沈惟安有气无力地听着楼下像拆家一样的响动,突然生出一股念头,还是要吃饭,要有力气,然后才有机会跑出去。

沈鸣玉不知道是不是被楼下的动静闹怕了,缩在沈惟安的房门外,敲门说:“哥,你还活着吗?”

沈惟安笑了一通,爬起来也蹲到门边,叩了叩说:“你哥还没死,不过快了。”

沈鸣玉说:“怎么办,他们会不会杀死对方?”

“不会的。”沈惟安这会也没功夫安慰弟弟,他真快饿死了,跟他说:“你去找点吃的,然后找芳姨拿钥匙,就说给我送吃的,然后给我把手机找过来,机灵点。”

平时根本使唤不动的小魔王,这会也许是被吓怕了,倒是听话,一溜烟就跑去楼下,过了会房门被打开,是芳姨开的门,把吃的端了进来,说:“小安,房间钥匙不能给你弟弟,老爷不允许,这样吧,我让小玉过来陪你说说话,你吃完了我再来把东西拿走。”

房间里就兄弟两人,一边听楼下的动静,沈惟安狼吞虎咽地把吃的往嘴里塞,问沈鸣玉:“手机呢?”

“没找到,”沈鸣玉一脸无辜,然后把自己的手机递过去:“你用我的。”

沈惟安:……

他就想看岳嘉明最近有没有发消息给他,算了,有这手机总好过没有,他看了看时间,现在是欧洲的深夜,他只能把岳嘉明半夜吵醒了。

电话接通,那边只“喂”了一声,沈惟安就迫不及待地说:“岳嘉明,是我。”

“沈惟安?你怎么了?这是谁的号码?”岳嘉明的声音一下就清醒了。

“我弟弟的,”沈惟安很珍惜能用手机的机会,长话短说:“现在没空解释,总之我偷跑回来的事被我爸知道了,把我绑了回来,还关禁闭,我现在不能出门不能用手机,已经绝食三天了,现在我爸跟我妈正在吵架……算了不提他们,我打给你就是怕你一直收不到我的消息担心我,就告诉你一声。”

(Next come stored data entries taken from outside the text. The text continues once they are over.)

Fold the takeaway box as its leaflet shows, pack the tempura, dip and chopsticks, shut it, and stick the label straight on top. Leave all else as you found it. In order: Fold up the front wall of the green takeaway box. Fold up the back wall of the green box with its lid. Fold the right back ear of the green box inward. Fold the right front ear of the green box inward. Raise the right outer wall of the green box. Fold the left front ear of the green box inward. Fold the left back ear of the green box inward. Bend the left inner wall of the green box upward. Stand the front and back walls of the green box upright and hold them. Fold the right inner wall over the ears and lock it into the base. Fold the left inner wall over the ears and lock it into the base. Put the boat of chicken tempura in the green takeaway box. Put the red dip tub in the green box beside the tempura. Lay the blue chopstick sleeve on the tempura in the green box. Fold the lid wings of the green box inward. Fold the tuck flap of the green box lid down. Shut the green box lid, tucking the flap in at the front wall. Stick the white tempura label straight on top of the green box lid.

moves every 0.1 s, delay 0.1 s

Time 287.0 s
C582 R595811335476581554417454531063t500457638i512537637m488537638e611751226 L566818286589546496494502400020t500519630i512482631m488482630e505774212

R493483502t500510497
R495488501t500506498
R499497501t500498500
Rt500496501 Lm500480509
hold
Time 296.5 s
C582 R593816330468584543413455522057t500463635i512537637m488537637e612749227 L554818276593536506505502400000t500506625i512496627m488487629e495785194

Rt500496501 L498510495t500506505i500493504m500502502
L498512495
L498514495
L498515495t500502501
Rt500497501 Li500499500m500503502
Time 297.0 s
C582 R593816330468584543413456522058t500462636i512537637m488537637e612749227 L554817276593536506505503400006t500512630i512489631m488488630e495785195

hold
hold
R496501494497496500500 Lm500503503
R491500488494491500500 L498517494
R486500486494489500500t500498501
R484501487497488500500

这话里的信息量有点大,岳嘉明从床上坐了起来,很快弄清楚了怎么回事,难怪,那个话痨的家伙怎么好几天一声不吭,原来被关住了。

“你要吃东西,不管怎么样,不能不吃饭。”岳嘉明说。

“尽量吧,我爸以暴制暴,我只能用这个法子。”

“要关多久?”

“不知道,他让我写一万字的检讨书,写个屁!老子就算饿死也不会写一个字,我回来看爷爷我哪门子的错?他才要写检讨,过去绑我的时候把我爷气得不轻,不孝子!”沈惟安说起自己老爸极其不客气,岳嘉明又担心又觉得好笑。

这晚两人短暂地聊了一会后,岳嘉明靠在床上愣愣地发呆,突然觉得苏黎世有些待不住了,那些吸引他的国际金融形势与证券分析都不再重要,暑假还有一个半月,沈惟安要是这么被关一个半月,岳嘉明觉得自己会什么都做不进去。

他做了一个决定。

第二天一早,吃早餐的时候他跟虞姿说了这个决定,虞姿倒没什么大的反应,只是看了他一会,说:“这件事情现在在你的心里优先级是排第一位的,是吗?”